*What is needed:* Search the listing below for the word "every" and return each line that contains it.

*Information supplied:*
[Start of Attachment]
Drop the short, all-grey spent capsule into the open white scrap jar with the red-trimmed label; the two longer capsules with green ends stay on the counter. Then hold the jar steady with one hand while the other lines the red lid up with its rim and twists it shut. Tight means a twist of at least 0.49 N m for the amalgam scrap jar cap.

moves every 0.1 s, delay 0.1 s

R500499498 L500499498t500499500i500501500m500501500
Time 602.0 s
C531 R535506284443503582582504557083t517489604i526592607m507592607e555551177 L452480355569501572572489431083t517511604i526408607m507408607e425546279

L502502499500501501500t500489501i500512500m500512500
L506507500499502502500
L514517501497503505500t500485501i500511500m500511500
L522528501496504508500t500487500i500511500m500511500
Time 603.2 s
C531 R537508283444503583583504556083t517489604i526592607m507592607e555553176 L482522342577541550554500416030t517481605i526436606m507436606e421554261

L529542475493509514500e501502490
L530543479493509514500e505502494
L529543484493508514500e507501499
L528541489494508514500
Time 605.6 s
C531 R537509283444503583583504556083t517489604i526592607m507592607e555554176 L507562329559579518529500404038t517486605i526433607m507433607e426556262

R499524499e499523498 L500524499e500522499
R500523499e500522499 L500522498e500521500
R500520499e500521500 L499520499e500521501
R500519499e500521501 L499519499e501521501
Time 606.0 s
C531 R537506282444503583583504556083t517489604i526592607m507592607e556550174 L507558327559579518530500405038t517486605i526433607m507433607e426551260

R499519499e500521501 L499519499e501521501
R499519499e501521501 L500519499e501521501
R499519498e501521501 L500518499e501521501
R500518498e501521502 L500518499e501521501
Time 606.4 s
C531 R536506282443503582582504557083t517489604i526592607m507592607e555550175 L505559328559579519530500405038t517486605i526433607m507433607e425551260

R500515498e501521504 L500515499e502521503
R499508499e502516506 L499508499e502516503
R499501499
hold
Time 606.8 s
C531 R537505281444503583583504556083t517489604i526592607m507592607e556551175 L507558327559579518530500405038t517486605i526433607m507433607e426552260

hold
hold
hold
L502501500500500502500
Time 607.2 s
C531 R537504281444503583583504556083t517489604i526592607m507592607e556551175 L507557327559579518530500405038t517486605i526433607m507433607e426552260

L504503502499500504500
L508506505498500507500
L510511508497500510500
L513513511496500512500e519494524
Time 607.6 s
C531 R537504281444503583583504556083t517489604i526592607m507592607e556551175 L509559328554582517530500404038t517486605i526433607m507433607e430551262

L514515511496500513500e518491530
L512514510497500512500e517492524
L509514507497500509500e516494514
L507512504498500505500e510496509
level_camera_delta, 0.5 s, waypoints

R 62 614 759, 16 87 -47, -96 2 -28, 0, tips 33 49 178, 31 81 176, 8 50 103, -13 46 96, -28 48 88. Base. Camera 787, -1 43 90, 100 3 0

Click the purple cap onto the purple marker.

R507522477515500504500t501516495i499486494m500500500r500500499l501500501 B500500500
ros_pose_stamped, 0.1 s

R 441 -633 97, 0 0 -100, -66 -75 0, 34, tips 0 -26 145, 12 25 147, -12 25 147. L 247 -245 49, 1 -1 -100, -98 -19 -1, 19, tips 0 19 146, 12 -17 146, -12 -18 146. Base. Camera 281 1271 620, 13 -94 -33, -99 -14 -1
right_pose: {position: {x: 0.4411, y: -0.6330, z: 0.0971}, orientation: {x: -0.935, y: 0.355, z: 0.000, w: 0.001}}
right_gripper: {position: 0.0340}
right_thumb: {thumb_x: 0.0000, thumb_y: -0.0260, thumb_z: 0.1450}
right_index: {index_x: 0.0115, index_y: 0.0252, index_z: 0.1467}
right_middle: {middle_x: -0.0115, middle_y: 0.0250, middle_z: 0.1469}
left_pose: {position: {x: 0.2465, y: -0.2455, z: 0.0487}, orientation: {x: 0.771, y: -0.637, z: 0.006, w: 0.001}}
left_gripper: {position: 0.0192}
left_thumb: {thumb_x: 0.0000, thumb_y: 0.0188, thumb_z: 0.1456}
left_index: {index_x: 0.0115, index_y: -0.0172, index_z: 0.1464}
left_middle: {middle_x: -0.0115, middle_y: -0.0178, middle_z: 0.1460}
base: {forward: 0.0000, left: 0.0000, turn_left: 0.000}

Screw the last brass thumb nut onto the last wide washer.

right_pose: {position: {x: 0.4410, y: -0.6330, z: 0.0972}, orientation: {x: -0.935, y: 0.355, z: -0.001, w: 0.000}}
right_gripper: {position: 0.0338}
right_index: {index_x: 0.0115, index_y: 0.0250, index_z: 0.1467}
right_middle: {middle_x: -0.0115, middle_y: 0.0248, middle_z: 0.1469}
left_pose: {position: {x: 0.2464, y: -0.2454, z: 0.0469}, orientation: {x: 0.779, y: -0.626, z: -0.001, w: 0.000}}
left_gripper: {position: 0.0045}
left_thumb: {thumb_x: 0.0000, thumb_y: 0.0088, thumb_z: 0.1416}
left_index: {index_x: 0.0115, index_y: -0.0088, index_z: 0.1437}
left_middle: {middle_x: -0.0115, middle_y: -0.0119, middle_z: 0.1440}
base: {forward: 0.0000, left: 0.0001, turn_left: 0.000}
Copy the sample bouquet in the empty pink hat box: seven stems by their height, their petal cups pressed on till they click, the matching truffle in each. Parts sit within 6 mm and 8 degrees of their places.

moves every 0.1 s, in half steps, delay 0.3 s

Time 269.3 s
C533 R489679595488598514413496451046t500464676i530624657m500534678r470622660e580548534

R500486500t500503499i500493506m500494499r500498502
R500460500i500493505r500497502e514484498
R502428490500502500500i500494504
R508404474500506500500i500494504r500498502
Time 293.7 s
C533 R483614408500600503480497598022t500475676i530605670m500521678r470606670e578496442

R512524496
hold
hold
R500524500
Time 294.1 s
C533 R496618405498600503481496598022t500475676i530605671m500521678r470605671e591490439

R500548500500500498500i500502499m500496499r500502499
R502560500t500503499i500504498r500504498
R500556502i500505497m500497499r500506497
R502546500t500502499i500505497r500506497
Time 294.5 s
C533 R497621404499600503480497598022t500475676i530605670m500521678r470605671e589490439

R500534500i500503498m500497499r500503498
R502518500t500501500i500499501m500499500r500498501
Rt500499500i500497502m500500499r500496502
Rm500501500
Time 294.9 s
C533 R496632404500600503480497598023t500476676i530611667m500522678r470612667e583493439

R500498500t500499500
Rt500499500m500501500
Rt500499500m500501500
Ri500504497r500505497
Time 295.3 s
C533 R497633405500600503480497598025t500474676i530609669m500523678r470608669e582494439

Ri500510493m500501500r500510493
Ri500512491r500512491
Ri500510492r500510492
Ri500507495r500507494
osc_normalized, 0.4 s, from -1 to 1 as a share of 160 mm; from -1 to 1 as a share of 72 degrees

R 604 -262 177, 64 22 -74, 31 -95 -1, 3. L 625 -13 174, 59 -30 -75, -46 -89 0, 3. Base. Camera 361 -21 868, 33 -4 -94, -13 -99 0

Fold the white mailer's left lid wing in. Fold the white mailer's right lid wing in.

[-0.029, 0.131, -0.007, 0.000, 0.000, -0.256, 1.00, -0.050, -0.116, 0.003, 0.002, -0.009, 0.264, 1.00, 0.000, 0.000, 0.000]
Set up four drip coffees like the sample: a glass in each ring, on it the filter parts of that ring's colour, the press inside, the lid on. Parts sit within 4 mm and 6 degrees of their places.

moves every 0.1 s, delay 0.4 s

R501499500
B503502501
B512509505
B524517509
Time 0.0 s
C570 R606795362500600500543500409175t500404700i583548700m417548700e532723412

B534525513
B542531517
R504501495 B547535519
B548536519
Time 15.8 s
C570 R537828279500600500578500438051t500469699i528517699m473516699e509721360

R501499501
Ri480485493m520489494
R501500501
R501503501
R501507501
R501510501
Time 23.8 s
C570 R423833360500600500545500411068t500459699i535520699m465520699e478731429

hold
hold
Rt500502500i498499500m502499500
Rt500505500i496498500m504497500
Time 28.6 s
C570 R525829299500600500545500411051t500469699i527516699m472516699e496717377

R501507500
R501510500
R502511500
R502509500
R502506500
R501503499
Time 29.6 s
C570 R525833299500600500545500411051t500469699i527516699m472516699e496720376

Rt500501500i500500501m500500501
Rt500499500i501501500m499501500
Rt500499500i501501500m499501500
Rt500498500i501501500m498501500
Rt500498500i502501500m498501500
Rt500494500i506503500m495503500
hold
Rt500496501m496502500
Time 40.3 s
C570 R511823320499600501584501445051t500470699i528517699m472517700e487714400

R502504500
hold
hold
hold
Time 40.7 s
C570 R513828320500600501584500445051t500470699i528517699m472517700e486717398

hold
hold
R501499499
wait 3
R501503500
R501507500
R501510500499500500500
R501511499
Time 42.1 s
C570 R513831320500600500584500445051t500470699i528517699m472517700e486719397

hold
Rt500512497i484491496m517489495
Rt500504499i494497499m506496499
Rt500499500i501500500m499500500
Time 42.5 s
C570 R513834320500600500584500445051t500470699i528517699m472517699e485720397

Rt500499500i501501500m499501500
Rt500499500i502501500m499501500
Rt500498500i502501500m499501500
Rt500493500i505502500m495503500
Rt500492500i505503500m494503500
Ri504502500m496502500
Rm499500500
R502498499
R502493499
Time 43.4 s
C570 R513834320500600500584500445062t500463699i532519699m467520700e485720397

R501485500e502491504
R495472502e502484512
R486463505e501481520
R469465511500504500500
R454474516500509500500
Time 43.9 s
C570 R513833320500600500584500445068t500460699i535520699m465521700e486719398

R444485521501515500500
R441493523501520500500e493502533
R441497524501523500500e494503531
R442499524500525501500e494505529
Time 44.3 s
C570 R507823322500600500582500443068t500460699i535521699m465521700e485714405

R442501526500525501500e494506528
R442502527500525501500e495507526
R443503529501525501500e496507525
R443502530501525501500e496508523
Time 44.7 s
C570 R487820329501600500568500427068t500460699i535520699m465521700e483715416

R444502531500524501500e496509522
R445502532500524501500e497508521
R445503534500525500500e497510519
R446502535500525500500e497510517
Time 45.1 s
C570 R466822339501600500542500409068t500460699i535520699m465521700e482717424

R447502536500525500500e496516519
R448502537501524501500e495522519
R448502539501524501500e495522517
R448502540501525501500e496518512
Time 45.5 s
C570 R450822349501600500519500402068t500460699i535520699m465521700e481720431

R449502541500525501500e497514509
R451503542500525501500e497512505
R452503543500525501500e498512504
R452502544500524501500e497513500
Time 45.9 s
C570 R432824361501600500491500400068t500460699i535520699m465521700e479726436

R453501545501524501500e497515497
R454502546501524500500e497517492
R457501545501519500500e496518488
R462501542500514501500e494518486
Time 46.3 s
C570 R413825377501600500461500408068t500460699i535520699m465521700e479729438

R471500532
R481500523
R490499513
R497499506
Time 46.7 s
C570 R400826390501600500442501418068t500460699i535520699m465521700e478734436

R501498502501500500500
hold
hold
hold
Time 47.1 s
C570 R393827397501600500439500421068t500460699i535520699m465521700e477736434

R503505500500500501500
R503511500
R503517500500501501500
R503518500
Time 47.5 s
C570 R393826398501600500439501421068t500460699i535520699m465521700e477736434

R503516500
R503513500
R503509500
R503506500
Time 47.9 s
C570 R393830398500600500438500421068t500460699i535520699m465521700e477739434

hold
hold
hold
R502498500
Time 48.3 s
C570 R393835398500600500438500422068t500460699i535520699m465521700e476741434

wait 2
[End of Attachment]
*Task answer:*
moves every 0.1 s, delay 0.1 s
moves every 0.1 s, in half steps, delay 0.3 s
moves every 0.1 s, delay 0.4 s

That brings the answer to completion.